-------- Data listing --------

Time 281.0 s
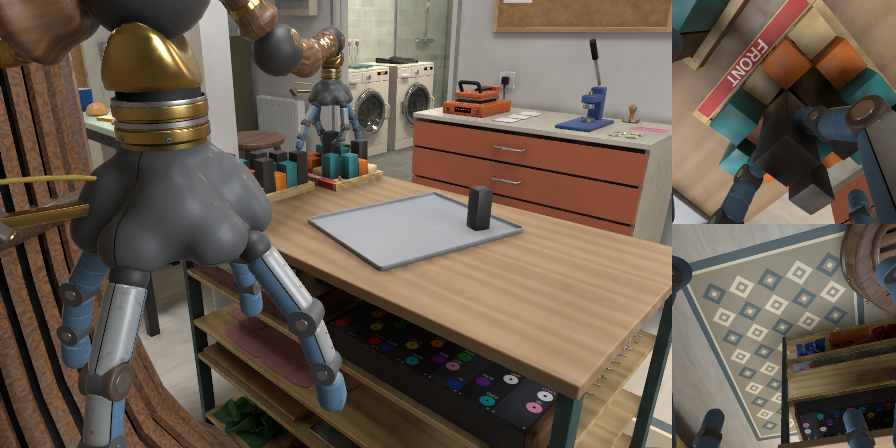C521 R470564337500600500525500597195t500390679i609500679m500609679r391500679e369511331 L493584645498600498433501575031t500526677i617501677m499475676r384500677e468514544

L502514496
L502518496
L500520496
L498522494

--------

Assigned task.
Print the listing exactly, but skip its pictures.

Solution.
Time 281.0 s
C521 R470564337500600500525500597195t500390679i609500679m500609679r391500679e369511331 L493584645498600498433501575031t500526677i617501677m499475676r384500677e468514544

L502514496
L502518496
L500520496
L498522494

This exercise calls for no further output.